2024.05.30ジパング俱楽部つけあげ【鹿児島県】|知る・作る郷土料理
その土地の産物をうまく活用し、作られてきた “郷土料理”。
知って作って食べれば、彼の地へ行ってみたくなりそうです。
- ※会員誌「ジパング倶楽部」2019年5月号で掲載した記事を、再編集してお届けします。
「つけあげ」
地酒と砂糖が織り成す 濃くまろやかな甘みが薩摩流
鹿児島県
口いっぱいに広がる甘みと旨みは、とっておきの"おもてなし"
魚のすり身を油で揚げた料理「薩摩(さつま)揚げ」。
名前のとおり、旧薩摩国で生まれた食べ物ですが、ご当地では「つけあげ」と呼ばれます。発祥の地と謳(うた)われる、いちき串木野(くしきの)市を訪ね、1日1トンものつけあげを製造する「髙浜蒲鉾(たかはまかまぼこ)」の髙濵良太朗社長にお話を伺いました。

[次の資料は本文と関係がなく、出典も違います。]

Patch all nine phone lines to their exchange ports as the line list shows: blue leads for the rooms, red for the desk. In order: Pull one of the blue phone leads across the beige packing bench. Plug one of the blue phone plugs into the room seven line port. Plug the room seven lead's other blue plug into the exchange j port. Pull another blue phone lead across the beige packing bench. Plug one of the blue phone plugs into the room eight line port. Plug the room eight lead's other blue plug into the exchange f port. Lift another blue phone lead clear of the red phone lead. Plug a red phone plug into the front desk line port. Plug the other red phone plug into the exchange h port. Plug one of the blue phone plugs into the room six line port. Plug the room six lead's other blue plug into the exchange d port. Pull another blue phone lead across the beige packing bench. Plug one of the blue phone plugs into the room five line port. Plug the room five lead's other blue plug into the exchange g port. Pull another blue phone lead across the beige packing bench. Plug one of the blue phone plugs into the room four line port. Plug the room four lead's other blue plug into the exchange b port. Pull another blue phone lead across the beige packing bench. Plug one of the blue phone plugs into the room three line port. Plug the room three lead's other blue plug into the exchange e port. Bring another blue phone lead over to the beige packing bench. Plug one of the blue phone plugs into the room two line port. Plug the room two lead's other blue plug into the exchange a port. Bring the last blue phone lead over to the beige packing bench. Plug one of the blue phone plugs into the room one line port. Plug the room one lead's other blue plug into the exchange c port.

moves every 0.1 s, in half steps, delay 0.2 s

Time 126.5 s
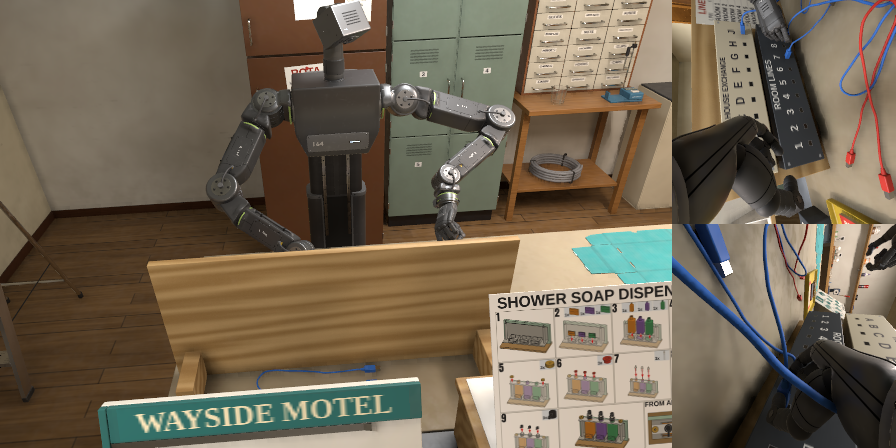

つけあげの誕生は江戸時代、薩摩藩主・島津斉彬(なりあきら)が琉球と交易を行なっていた頃のこと。琉球から伝来した料理のなかに「チキアーギ」があり、これがなまって「つけあげ」に変化したと伝わります。
県内でも味はさまざま。いちき串木野では豆腐を入れるのが定番ですが、豆腐を使わないところもあり、魚種や、全卵使うか、黄身または白身だけを使うかによっても味や食感が変わってきます。
が、共通するのはその甘みと旨みです。「この辺りは昔、近海のアジやサバが揚がる漁村でした。高温多湿な気候でも獲れすぎた魚を長期保存できるように、揚げる調理法を取り入れたのでしょう。漁村の知恵ですね。のちにおもてなしの気持ちを表すために甘くなっていったそうです」と髙濵さん。
確かに、かぶりつくとジュワーっと染(し)み出すやさしい甘さを、深い旨みが包みこむよう。
そして魚の味もしっかり主張してきます。甘さの秘密は、地元で地酒と呼ばれる灰持酒(あくもちざけ)にあり。みりんのように甘く、旨み成分も豊富な地酒を加えることで、深く丸みのある甘さが生まれるのです。
濃厚な甘さこそ、本場の味。
食べれば「おじゃったもんせ(ようこそいらっしゃいました)」の気持ちが伝わってくるようです。
材料と作り方 【作りやすい量・小判形で約10枚分】
材料
- 魚(アジなどを3枚におろしたもの)…… 400g
- 木綿豆腐 …… 200g(約半丁)
- 塩 ……小さじ1.5
- 灰持酒(なければ日本酒または料理酒)……大さじ1
- 卵(全卵) …… 1個
- 片栗粉 ……大さじ4
- 砂糖(上白糖) ……大さじ4
- 氷 …… 40g(2~3個)
- 菜種油またはキャノーラ油 ……適量
作り方
- 1.魚をぶつ切りにする。魚はアジ、エソ、イトヨリ、タラなど脂の少ない魚を選ぶ。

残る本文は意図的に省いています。